Met zijn uitleg heeft het hof ook miskend dat de aanvulling op de erfdienstbaarheid van weg en parkeren in de akte van 1998, inhoudende dat geparkeerde auto’s het uitzicht uit de noordelijke zijgevel van het perceel [a-straat 2] niet mogen belemmeren, niet anders kan worden begrepen dan als een beperking van de verplichting van de eigenaren van het dienend erf ([a-straat 1]) om te dulden dat op de hiervoor bedoelde, van dat erf deel uitmakende, strook auto’s geparkeerd worden.
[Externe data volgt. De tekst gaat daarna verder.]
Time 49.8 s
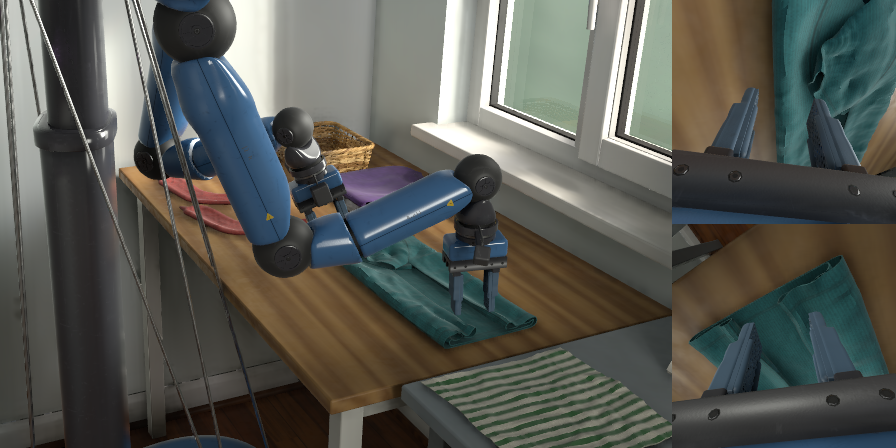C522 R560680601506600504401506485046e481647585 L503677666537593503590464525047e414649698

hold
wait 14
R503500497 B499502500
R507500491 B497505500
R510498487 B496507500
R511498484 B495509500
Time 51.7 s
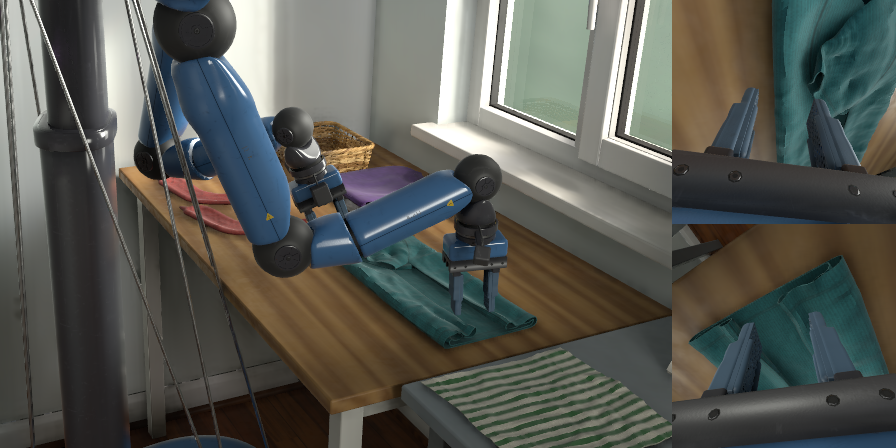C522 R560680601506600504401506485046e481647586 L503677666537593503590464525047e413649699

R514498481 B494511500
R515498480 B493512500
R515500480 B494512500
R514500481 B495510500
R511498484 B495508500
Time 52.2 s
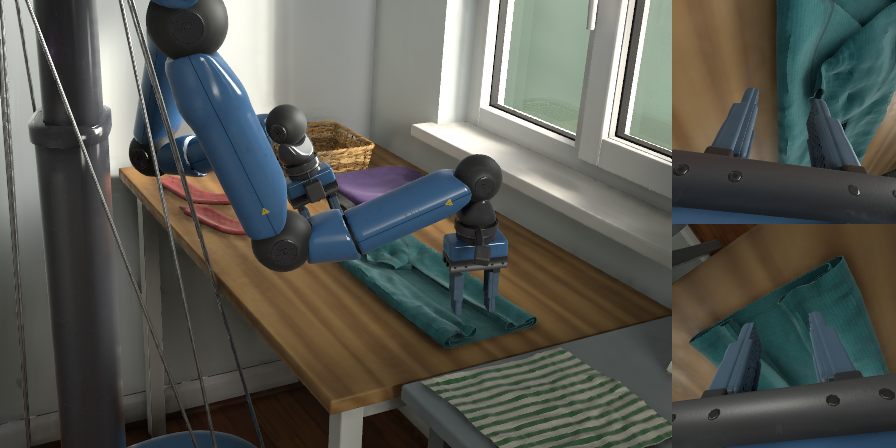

Daarop wijst ook de aanvulling op de erfdienstbaarheid van uitzicht, inhoudende dat een uitzondering wordt gemaakt voor het aanbrengen van een erfafscheiding vanaf de achtergevel van het woonhuis [a-straat 2]. Deze uitzondering kan niet anders worden begrepen dan dat vanaf de [a-straat] tot aan die achtergevel geen erfafscheiding mag worden aangebracht, hetgeen een aanwijzing is dat de erfdienstbaarheid van weg en parkeren ziet op parkeren op de strook grond gelegen vóór dat punt. Daarmee onverenigbaar is de uitleg van het hof dat de akte van 1998 betekent dat een auto die op het pad wordt geparkeerd in elk geval naast de schutting dient te worden geparkeerd.
Onderdeel I slaagt derhalve.
3.3
Onderdeel III is onder meer gericht tegen oordelen die voortbouwen op de door onderdeel I met succes bestreden uitleg van het hof en is daarom in zoverre eveneens terecht voorgesteld.
3.4
De overige klachten van het middel kunnen niet tot cassatie leiden. De Hoge Raad hoeft niet te motiveren waarom hij tot dit oordeel is gekomen. Bij de beoordeling van deze klachten is het namelijk niet nodig om antwoord te geven op vragen die van belang zijn voor de eenheid of de ontwikkeling van het recht (zie art. 81 lid 1 RO).

4.Beslissing

De Hoge Raad:
- vernietigt het arrest van het gerechtshof Amsterdam van 18 februari 2020;
- verwijst het geding naar het gerechtshof Den Haag ter verdere behandeling en beslissing;
- veroordeelt [verweersters] in de kosten van het geding in cassatie, tot op deze uitspraak aan de zijde van [eisers] begroot op € 526,07 aan verschotten en € 2.600,-- voor salaris.
Dit arrest is gewezen door de vicepresident M.V. Polak als voorzitter en de raadsheren T.H. Tanja-van den Broek, C.H. Sieburgh, A.E.B. ter Heide en F.R. Salomons, en in het openbaar uitgesproken door de raadsheer H.M. Wattendorff op
1 oktober 2021.

Voetnoten

1.HR 8 juli 2016, ECLI:NL:HR:2016:1511, rov. 4.2.2.